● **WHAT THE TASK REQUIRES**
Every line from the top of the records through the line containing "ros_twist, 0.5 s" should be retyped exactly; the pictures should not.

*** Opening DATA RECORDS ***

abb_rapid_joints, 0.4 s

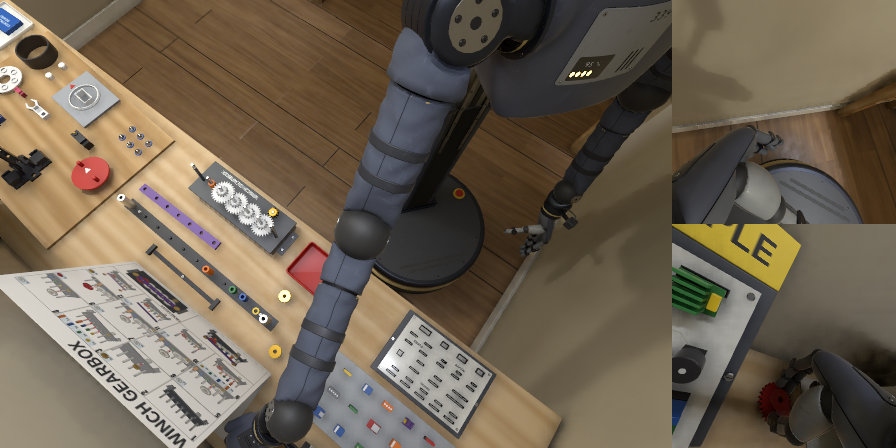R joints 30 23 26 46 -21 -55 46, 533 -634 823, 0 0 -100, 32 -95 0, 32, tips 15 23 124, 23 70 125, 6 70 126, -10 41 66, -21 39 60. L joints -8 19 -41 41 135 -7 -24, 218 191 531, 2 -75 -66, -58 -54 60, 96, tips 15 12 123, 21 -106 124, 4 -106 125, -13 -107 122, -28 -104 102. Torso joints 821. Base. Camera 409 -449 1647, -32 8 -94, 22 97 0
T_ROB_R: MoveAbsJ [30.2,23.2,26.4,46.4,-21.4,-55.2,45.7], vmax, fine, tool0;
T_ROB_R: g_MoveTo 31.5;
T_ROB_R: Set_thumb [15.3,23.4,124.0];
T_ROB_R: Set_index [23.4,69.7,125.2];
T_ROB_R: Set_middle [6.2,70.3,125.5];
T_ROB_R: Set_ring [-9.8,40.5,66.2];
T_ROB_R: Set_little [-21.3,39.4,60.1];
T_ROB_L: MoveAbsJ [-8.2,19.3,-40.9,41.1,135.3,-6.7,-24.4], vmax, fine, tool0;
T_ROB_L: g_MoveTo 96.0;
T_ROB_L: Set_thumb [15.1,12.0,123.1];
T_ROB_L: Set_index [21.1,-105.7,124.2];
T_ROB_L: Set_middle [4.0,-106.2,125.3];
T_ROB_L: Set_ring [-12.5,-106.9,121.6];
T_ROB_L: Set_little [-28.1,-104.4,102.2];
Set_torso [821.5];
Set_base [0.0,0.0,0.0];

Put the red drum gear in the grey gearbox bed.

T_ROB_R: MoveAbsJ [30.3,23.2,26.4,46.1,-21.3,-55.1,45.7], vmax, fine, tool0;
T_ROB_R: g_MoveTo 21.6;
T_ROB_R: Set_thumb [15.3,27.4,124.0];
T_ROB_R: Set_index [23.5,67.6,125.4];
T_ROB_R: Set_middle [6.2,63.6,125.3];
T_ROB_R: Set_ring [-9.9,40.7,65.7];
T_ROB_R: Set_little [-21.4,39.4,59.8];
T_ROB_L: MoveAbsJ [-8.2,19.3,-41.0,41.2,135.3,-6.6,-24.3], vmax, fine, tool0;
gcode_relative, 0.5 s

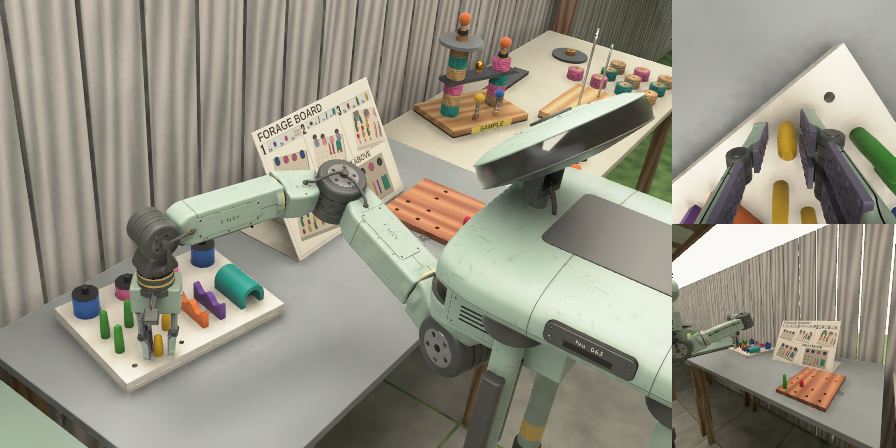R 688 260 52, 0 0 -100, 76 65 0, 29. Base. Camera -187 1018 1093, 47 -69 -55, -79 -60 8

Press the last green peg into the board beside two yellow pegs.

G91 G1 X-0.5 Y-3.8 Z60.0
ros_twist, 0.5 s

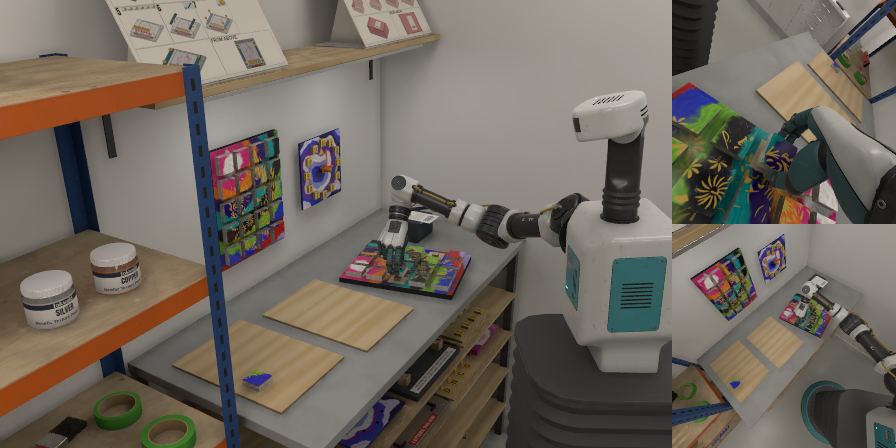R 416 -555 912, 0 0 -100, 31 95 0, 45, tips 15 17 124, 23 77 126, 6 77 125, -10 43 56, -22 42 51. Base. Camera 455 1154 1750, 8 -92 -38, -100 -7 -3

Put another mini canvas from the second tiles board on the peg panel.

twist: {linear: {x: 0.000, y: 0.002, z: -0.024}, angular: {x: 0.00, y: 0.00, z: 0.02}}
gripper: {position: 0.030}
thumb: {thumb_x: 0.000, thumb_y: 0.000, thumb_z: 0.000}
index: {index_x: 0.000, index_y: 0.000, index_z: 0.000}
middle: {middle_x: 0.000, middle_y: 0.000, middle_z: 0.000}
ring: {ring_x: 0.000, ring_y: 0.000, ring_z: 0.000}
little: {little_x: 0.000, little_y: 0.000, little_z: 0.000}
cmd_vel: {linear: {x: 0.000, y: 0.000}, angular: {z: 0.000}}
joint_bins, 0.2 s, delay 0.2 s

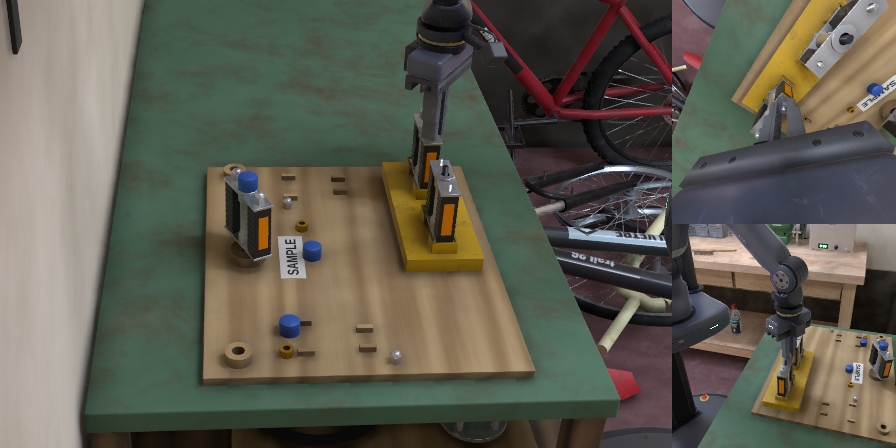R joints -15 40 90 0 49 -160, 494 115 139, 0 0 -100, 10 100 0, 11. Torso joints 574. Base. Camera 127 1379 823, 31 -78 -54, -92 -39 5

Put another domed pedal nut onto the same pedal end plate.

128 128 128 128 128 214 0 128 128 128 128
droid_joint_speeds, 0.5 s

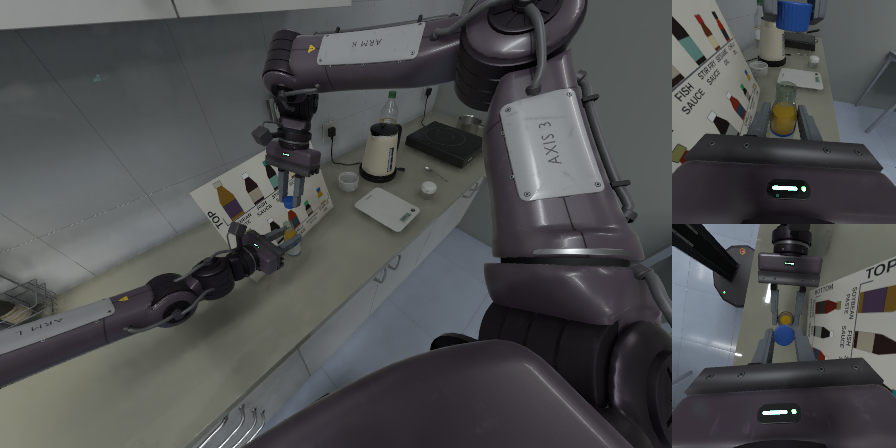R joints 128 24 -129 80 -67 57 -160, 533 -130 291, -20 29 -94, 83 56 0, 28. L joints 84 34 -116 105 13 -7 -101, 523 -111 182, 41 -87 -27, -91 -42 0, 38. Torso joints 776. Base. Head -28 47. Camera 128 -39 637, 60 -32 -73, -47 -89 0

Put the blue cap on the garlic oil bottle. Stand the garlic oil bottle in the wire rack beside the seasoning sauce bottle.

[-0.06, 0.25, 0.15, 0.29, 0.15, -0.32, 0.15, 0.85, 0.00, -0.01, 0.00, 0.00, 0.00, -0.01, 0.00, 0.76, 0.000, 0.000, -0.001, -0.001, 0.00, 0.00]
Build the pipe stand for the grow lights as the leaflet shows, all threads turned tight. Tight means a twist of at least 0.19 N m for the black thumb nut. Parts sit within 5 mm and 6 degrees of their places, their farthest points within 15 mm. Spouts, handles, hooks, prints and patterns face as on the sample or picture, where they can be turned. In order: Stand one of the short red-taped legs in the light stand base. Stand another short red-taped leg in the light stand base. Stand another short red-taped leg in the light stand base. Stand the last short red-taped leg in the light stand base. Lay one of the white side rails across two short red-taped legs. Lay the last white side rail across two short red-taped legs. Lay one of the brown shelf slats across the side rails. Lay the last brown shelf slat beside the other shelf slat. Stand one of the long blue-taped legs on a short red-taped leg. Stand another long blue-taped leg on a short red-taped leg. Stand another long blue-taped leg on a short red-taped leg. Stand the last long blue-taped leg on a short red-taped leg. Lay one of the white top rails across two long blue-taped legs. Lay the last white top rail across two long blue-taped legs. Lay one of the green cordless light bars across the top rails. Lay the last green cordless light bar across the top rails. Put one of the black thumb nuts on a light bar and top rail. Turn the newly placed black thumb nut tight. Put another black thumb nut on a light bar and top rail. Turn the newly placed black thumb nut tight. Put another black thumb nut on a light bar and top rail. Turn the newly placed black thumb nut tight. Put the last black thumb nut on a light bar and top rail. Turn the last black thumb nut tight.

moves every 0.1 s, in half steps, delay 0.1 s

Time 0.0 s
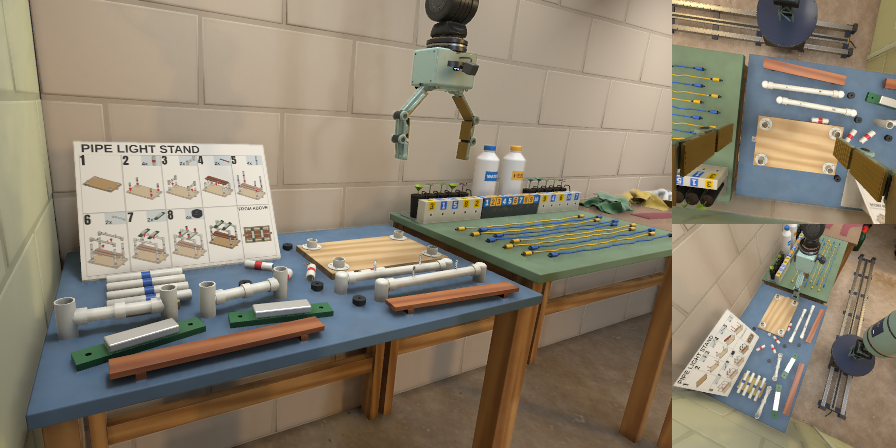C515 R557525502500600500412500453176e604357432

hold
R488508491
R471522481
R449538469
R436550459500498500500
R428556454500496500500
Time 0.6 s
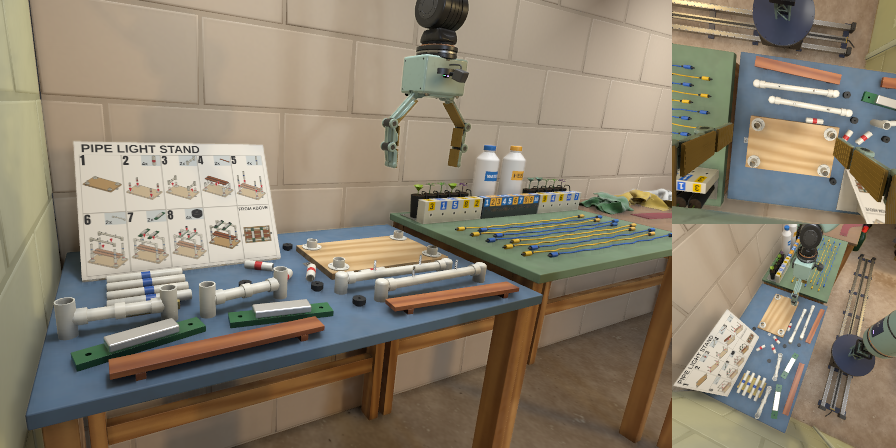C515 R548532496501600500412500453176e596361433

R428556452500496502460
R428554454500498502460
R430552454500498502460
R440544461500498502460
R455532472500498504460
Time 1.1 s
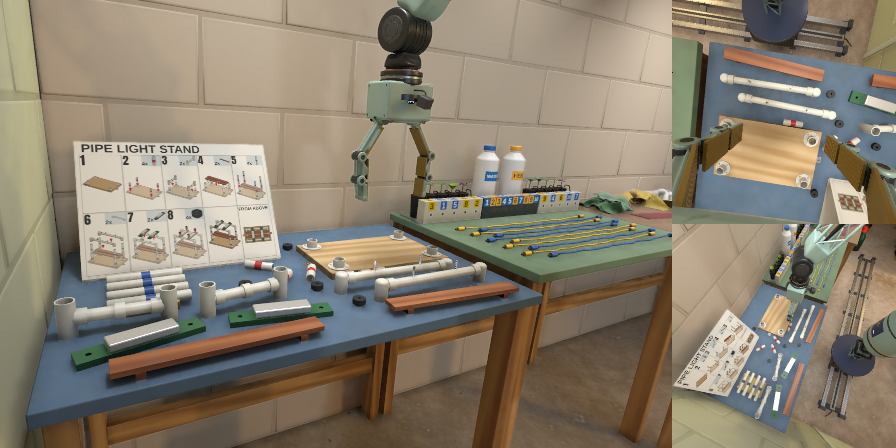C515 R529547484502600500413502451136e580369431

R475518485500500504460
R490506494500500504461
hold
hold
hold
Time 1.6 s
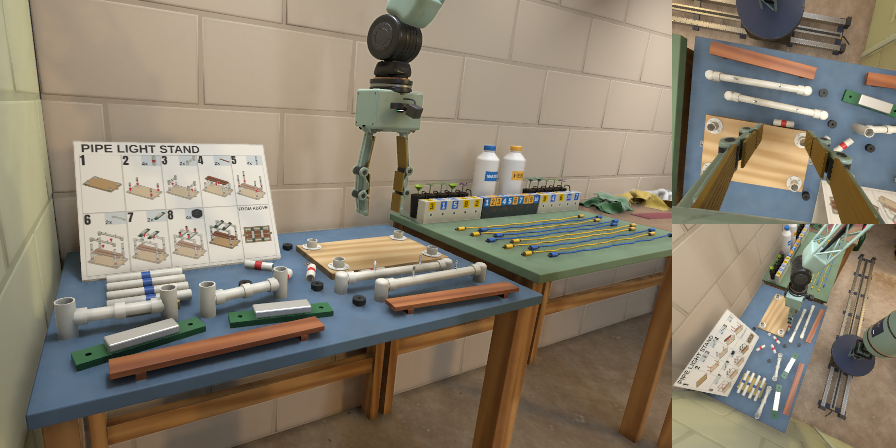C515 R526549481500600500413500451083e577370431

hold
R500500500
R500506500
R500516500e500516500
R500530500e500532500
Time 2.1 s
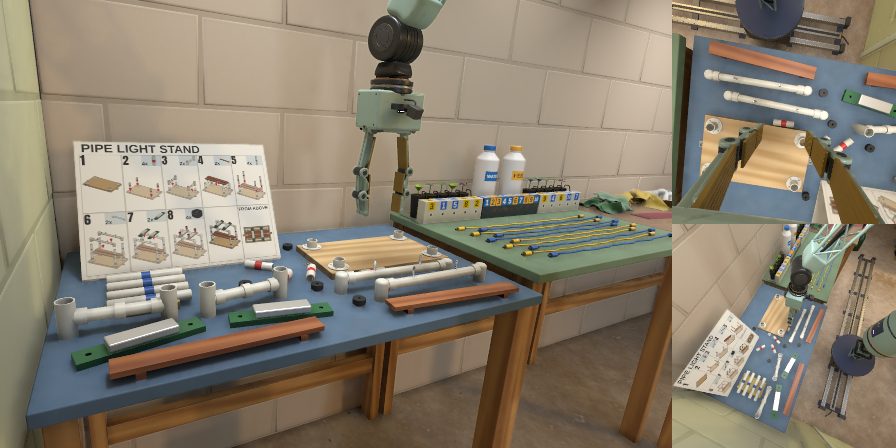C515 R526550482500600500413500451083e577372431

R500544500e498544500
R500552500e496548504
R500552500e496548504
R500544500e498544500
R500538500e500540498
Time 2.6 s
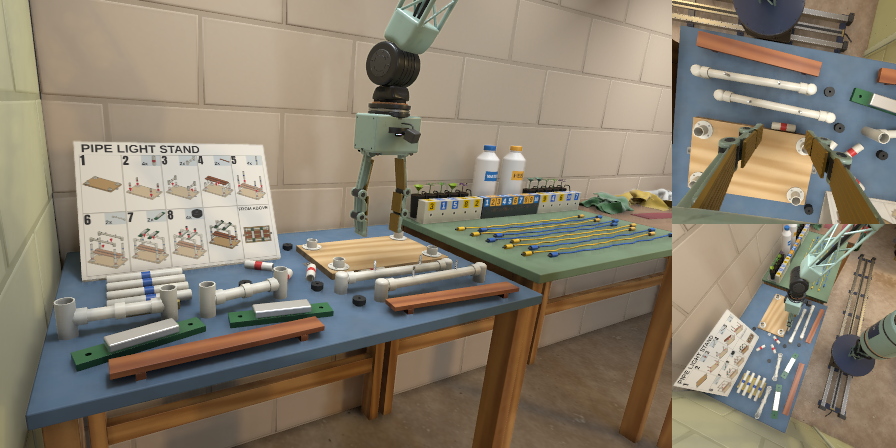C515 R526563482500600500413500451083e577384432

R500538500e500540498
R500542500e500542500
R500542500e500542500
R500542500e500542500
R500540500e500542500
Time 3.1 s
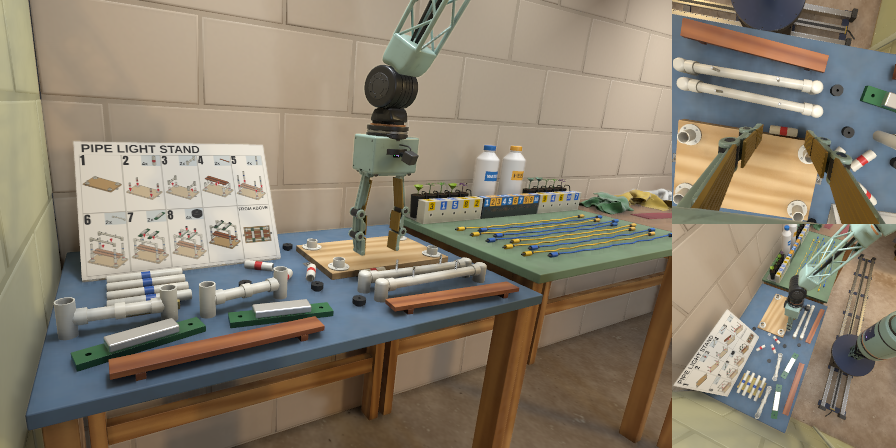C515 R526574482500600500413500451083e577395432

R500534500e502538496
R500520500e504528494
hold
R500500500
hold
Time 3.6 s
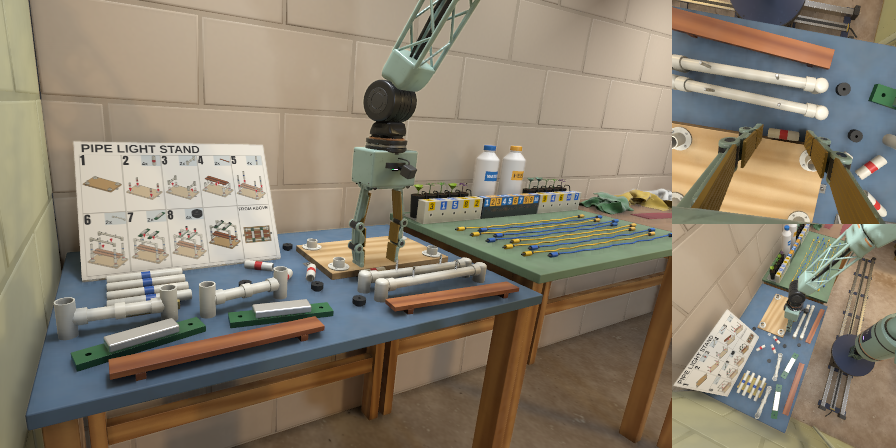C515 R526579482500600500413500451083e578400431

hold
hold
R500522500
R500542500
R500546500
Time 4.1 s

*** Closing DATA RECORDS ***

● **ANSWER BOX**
abb_rapid_joints, 0.4 s

R joints 30 23 26 46 -21 -55 46, 533 -634 823, 0 0 -100, 32 -95 0, 32, tips 15 23 124, 23 70 125, 6 70 126, -10 41 66, -21 39 60. L joints -8 19 -41 41 135 -7 -24, 218 191 531, 2 -75 -66, -58 -54 60, 96, tips 15 12 123, 21 -106 124, 4 -106 125, -13 -107 122, -28 -104 102. Torso joints 821. Base. Camera 409 -449 1647, -32 8 -94, 22 97 0
T_ROB_R: MoveAbsJ [30.2,23.2,26.4,46.4,-21.4,-55.2,45.7], vmax, fine, tool0;
T_ROB_R: g_MoveTo 31.5;
T_ROB_R: Set_thumb [15.3,23.4,124.0];
T_ROB_R: Set_index [23.4,69.7,125.2];
T_ROB_R: Set_middle [6.2,70.3,125.5];
T_ROB_R: Set_ring [-9.8,40.5,66.2];
T_ROB_R: Set_little [-21.3,39.4,60.1];
T_ROB_L: MoveAbsJ [-8.2,19.3,-40.9,41.1,135.3,-6.7,-24.4], vmax, fine, tool0;
T_ROB_L: g_MoveTo 96.0;
T_ROB_L: Set_thumb [15.1,12.0,123.1];
T_ROB_L: Set_index [21.1,-105.7,124.2];
T_ROB_L: Set_middle [4.0,-106.2,125.3];
T_ROB_L: Set_ring [-12.5,-106.9,121.6];
T_ROB_L: Set_little [-28.1,-104.4,102.2];
Set_torso [821.5];
Set_base [0.0,0.0,0.0];

Put the red drum gear in the grey gearbox bed.

T_ROB_R: MoveAbsJ [30.3,23.2,26.4,46.1,-21.3,-55.1,45.7], vmax, fine, tool0;
T_ROB_R: g_MoveTo 21.6;
T_ROB_R: Set_thumb [15.3,27.4,124.0];
T_ROB_R: Set_index [23.5,67.6,125.4];
T_ROB_R: Set_middle [6.2,63.6,125.3];
T_ROB_R: Set_ring [-9.9,40.7,65.7];
T_ROB_R: Set_little [-21.4,39.4,59.8];
T_ROB_L: MoveAbsJ [-8.2,19.3,-41.0,41.2,135.3,-6.6,-24.3], vmax, fine, tool0;
gcode_relative, 0.5 s

R 688 260 52, 0 0 -100, 76 65 0, 29. Base. Camera -187 1018 1093, 47 -69 -55, -79 -60 8

Press the last green peg into the board beside two yellow pegs.

G91 G1 X-0.5 Y-3.8 Z60.0
ros_twist, 0.5 s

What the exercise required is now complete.